Директриса оказалась крепкой, приземистой женщиной с волосами, собранный на затылке в тугой пучок. Когда я представился и огласил цель своего визита, она предложил мне сесть напротив её стола, сложила перед собой руки, как примерная ученица.

— А помочь вы лично хотите или ваша больница? — спросила она. — В принципе над нами шефствует картонажная фабрика, но, честно говоря, помощь эта очень скромная, если не сказать больше. И если ваша больница тоже возьмёт шефство…
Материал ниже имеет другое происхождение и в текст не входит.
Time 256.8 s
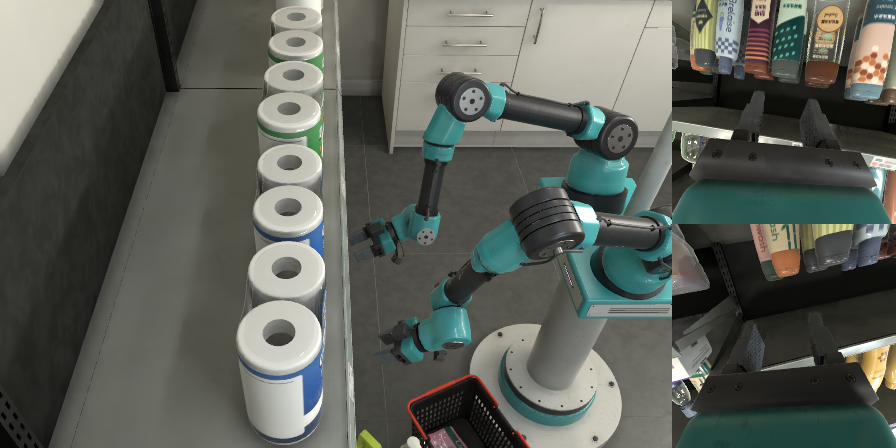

— Не больница, я сам, лично хочу внести посильный вклад.

Она с сомнением осмотрела меня. Хотя прикинут по нынешним временам я был вполне даже ничего, но, может, директриса просто не разбирается в моде.

— Да, я работаю простым врачом, — начал я, — однако помимо этого сочиняю песни, за которые на постоянной основе ежемесячно получаю авторские отчисления. Квартира у меня есть, машина есть, вот я и подумал, не проявить ли себя на ниве благотворительности.

Она пожевала губами, затем спросила:

— Осмелюсь спросить, в чём конкретно будет выражаться ваша помощь?

— Для этого мне надо, во-первых, осмотреть само здание, включая подвальные помещения, во-вторых, вы сами так же можете мне перечислить проблемные позиции.

Час спустя мы снова сидели в кабинете Виктории Павловны. Лежавший во внутреннем кармане моего пиджака блокнот за время этой часовой экскурсии был исписан почти наполовину. Тут начиная от котельной до третьего этажа было во что вложиться. И вложиться хорошо, я навскидку прикинул, получалось не меньше пяти тысяч. Сколько выйдет по факту — можно было только гадать.